In Figure 12, the confusion matrix illustrates the true and predicted labels, with the numbers in each cell representing the corresponding predicted probabilities. By comparing the confusion matrix diagrams of the PT-Informer and GRU models, it is evident that the PT-Informer model demonstrated superior classification performance in fault diagnosis. The confusion matrices of GRU and PT-Informer used SVC and CNN classifiers, respectively, because PT-Informer has better prediction effect than GRU, so it can generate more accurate data sets, so when using confusion matrix, PT-Informer had a better classification effect. The CNN classifier also had a better classification effect than the SVC classifier. The PT-Informer framework enhanced the fault classification accuracy of nuclear steam turbine rotors from 96.6% to 98% and from 97.4% to 99.6% for different fault types. Furthermore, PT-Informer achieved a perfect classification accuracy of 100% for Type-a faults, Type-C faults, and Fault-e, highlighting its effectiveness in accurately identifying and classifying these specific fault types.

4. Conclusions

This paper presented a novel approach utilizing the PT-Informer framework to learn rotor vibration signals for fault diagnosis and prediction in nuclear steam turbine systems, enabling early detection and diagnosis of potential failures. For the five common faults of nuclear steam turbines, the PT-Informer framework was capable of extracting fault features directly from raw vibration signals, enabling fault detection and fault classification. The results showed that the framework can accurately realize the fault detection and fault classification of nuclear steam turbines. By comparing the prediction performance of the PT-Informer framework with that of the other current advanced models, the superiority of the proposed method over the other advanced models was demonstrated through the analysis of time series prediction graphs and various model performance indicators.

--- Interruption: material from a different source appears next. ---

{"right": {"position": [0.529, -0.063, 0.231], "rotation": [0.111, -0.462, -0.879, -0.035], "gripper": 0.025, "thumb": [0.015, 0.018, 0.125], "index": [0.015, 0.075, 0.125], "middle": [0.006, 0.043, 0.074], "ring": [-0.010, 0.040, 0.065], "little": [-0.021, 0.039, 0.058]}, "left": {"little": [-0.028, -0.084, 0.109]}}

Experimental results on a nuclear steam turbine rotor showed that PT-Informer outperformed the traditional GRU model, with a 4.94% improvement in R2 performance for prediction. Furthermore, PT-Informer enhanced the fault classification accuracy from 96.6% to 98% compared to the conventional model. PT-Informer showed significant improvements in prediction performance and fault classification accuracy compared to traditional approaches. While we successfully applied the PT-Informer framework to nuclear steam turbine fault diagnosis and prediction, there remains a question of whether its effectiveness extends to other devices or sensors. In the future, further investigation will be conducted to explore the applicability of the proposed method in various domains, including wind turbines, aero engines, and more.